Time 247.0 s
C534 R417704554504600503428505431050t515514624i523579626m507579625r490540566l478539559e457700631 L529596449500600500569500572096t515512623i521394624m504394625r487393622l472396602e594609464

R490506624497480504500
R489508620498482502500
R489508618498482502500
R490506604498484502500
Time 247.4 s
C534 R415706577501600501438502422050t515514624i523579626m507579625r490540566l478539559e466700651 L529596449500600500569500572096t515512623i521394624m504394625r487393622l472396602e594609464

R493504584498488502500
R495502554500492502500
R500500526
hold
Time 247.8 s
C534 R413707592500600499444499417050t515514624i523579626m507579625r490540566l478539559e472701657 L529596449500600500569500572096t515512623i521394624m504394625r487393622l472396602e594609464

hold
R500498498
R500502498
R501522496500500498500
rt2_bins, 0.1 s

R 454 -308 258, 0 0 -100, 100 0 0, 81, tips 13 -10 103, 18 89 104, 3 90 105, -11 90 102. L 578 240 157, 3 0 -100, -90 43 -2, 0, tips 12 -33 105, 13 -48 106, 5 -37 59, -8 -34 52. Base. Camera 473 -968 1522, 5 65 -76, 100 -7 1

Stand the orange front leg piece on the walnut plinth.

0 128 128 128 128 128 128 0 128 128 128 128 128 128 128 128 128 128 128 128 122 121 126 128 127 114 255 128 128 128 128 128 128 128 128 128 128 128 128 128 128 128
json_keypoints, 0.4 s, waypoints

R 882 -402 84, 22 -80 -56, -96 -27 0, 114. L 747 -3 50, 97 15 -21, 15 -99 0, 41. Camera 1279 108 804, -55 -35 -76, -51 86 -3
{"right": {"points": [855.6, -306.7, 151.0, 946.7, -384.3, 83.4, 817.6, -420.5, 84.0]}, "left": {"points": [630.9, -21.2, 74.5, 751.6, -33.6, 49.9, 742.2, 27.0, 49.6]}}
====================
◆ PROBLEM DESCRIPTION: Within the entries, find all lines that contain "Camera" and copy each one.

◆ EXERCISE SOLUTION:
R 454 -308 258, 0 0 -100, 100 0 0, 81, tips 13 -10 103, 18 89 104, 3 90 105, -11 90 102. L 578 240 157, 3 0 -100, -90 43 -2, 0, tips 12 -33 105, 13 -48 106, 5 -37 59, -8 -34 52. Base. Camera 473 -968 1522, 5 65 -76, 100 -7 1
R 882 -402 84, 22 -80 -56, -96 -27 0, 114. L 747 -3 50, 97 15 -21, 15 -99 0, 41. Camera 1279 108 804, -55 -35 -76, -51 86 -3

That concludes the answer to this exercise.